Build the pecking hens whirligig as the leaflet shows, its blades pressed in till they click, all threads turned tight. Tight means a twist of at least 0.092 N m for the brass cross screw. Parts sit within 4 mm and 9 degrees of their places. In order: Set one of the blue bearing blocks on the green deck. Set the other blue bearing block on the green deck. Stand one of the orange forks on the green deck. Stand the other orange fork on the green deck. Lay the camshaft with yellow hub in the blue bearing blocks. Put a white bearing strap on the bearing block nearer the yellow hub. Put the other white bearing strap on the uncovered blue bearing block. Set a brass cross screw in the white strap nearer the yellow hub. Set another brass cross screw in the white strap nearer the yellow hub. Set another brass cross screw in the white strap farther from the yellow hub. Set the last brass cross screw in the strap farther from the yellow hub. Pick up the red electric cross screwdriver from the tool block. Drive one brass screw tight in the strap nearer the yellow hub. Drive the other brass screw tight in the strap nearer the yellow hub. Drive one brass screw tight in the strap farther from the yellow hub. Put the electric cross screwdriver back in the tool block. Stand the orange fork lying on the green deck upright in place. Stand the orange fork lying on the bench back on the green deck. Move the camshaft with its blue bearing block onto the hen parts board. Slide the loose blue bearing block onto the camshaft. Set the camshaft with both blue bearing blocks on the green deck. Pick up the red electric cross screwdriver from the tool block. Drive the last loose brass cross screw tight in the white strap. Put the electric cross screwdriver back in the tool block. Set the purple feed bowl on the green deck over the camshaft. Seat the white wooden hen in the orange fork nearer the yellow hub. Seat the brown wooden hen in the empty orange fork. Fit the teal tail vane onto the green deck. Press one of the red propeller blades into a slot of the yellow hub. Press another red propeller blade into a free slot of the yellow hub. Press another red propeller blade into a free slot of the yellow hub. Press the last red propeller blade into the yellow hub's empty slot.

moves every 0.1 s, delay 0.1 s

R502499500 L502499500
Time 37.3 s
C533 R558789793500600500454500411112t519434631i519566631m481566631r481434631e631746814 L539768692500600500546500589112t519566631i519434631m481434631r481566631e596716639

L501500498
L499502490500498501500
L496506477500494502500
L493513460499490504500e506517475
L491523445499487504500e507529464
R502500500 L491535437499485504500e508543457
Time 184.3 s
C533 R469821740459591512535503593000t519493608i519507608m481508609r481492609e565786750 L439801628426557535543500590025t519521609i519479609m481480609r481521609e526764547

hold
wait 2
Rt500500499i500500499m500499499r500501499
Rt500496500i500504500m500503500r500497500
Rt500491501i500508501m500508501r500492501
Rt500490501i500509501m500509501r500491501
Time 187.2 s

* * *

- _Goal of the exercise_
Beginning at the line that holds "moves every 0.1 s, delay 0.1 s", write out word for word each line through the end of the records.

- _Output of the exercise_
moves every 0.1 s, delay 0.1 s

R502499500 L502499500
Time 37.3 s
C533 R558789793500600500454500411112t519434631i519566631m481566631r481434631e631746814 L539768692500600500546500589112t519566631i519434631m481434631r481566631e596716639

L501500498
L499502490500498501500
L496506477500494502500
L493513460499490504500e506517475
L491523445499487504500e507529464
R502500500 L491535437499485504500e508543457
Time 184.3 s
C533 R469821740459591512535503593000t519493608i519507608m481508609r481492609e565786750 L439801628426557535543500590025t519521609i519479609m481480609r481521609e526764547

hold
wait 2
Rt500500499i500500499m500499499r500501499
Rt500496500i500504500m500503500r500497500
Rt500491501i500508501m500508501r500492501
Rt500490501i500509501m500509501r500491501
Time 187.2 s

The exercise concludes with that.